Enrichment Overview

After you have parsed and normalized the raw security telemetry events, the next step is to enrich the data elements of the normalized event.

Enrichments add external data from data stores (such as HBase). Cloudera Cybersecurity Platform (CCP) uses a combination of HBase, Storm, and the telemetry messages in json format to enrich the data in real time to make it relevant and consumable. For example, the GEO enrichment provides latitude and longitude coordinates plus the city, state, and country for an external IP address. You can use this enriched information immediately rather than needing to hunt in different silos for the relevant information.

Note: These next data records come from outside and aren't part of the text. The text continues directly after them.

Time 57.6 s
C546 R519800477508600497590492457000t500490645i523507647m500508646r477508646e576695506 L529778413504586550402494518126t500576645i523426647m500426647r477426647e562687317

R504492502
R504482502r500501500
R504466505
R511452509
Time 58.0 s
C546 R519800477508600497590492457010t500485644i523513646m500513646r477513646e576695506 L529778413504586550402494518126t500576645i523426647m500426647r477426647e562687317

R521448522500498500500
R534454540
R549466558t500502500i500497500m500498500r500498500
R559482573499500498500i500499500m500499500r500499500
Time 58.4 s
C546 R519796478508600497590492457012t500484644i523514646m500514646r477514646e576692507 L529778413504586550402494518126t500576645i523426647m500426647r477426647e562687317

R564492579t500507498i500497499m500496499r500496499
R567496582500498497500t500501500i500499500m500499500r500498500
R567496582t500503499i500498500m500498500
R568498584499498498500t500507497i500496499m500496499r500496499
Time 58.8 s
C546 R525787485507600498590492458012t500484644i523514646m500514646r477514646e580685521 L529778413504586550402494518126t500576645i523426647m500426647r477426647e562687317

CCP provides a separate HBase table named enrichment_list that holds the list of enrichment types. It is dynamically populated by listening to inserts made on the "enrichment" table and helps to provide an accurate list of all available enrichment types.

CCP provides two types of enrichment:

Telemetry events
Threat intelligence information

The telemetry data sources for which CCP includes parsers (for example, Bro, Snort, and YAF) already include the following enrichment topologies that activate when you start the data sources in CCP:

Asset
GeoIP
User

You can also add enrichment sources for your own parsers to suit your needs. For example, you might want to use one or more of the following:

Transformation: Extracts data from existing fields. Brings in profile or machine learning results.
Geocoding: Adds information about city, country, postal code, latitude, and longitude for IP addresses.
Organization Classification: Provides information about host, user, and any other assets derived from organizational data sources such as CMDB or employee databases.
Whois: Provides ownership information of the web domain.

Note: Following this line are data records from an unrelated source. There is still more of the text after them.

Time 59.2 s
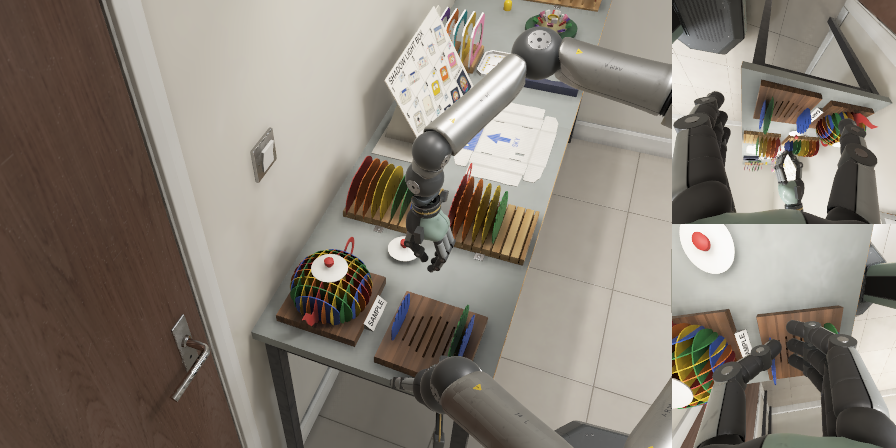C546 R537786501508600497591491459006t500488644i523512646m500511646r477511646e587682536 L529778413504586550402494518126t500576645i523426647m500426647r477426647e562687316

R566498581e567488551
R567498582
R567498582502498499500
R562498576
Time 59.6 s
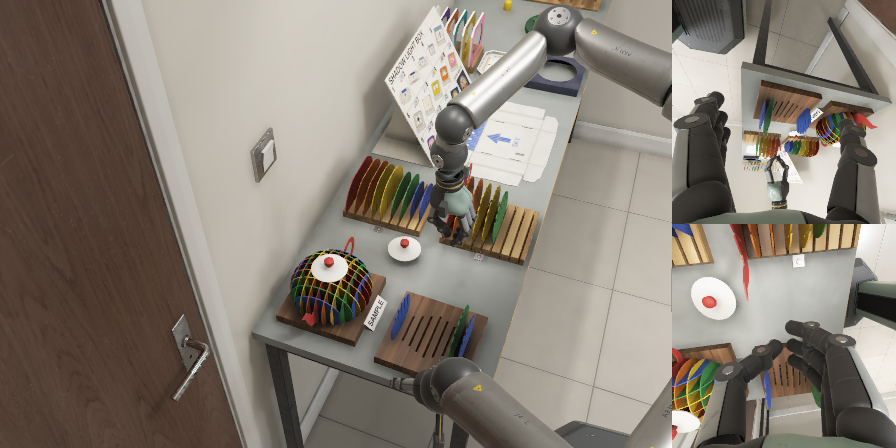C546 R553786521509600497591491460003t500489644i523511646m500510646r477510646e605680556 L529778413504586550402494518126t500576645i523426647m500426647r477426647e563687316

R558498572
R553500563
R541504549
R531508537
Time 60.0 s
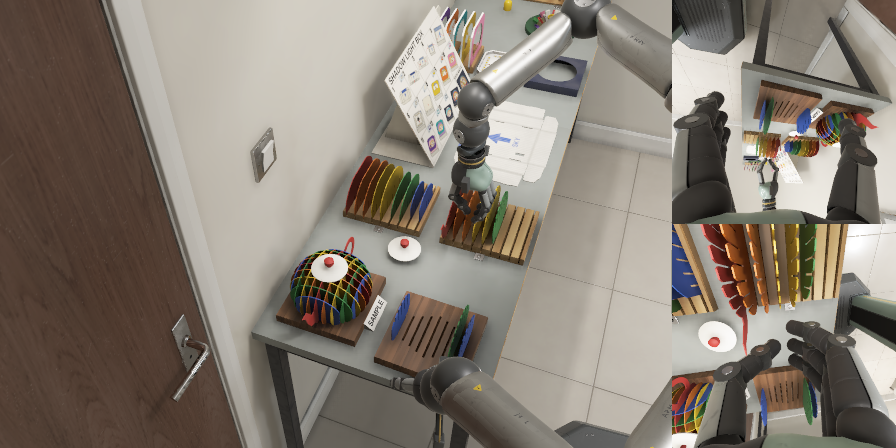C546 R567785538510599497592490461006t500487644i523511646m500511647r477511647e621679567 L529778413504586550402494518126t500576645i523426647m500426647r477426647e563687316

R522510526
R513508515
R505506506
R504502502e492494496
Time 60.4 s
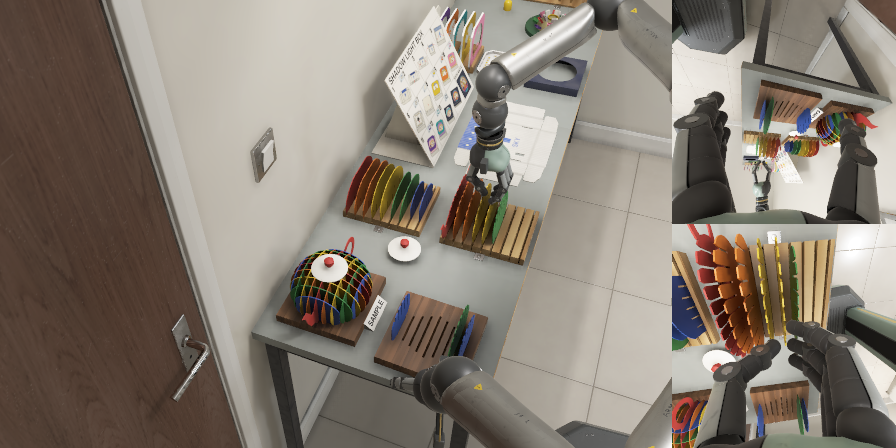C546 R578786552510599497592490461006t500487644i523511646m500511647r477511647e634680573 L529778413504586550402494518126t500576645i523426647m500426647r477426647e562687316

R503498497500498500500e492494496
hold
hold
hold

One of the advantages of the enrichment topology is that it groups messages by HBase key. Whenever you execute a Stellar function, you can add a caching layer, thus decreasing the need to call HBase for every event.

Prior to enabling an enrichment capability within CCP, the enrichment store (which for CCP is primarily HBase) must be loaded with enrichment data. The dataload utilities convert raw data sources to a primitive key (type, indicator) and value and place it in HBase. You can load enrichment data from the local file system or HDFS, or you can use the parser framework to stream data into the enrichment store. The enrichment loader transforms the enrichment into a JSON format that CCP can use. Additionally, the loading framework can detect and remove old data from the enrichment store automatically.

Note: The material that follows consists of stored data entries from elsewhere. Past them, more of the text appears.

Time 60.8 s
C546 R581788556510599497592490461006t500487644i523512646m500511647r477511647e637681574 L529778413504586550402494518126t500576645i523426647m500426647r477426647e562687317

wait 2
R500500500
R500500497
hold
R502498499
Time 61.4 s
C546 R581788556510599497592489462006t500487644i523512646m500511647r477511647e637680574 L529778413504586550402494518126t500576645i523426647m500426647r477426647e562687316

CCP supports three types of enrichment loaders:

Bulk load from HDFS via MapReduce
Taxii Loader
Flat File ingestion

After you load the stores, you can incorporate into the enrichment topology an enrichment bolt to a specific field or tag within a Metron message. The bolt can detect when it can enrich a field and then take an enrichment from the enrichment store and tag the message with it. The enrichment is then stored within the bolt's in-memory cache. CCP uses the underlying Storm routing capabilities to ensure that similar enrichment values are sent to the appropriate bolts that already have these values cached in-memory.

CCP supports two types of configurations: global and sensor specific. The sensor specific configuration configures the individual enrichments and threat intelligence enrichments for a given sensor type (for example, squid). This section describes sensor specific configurations.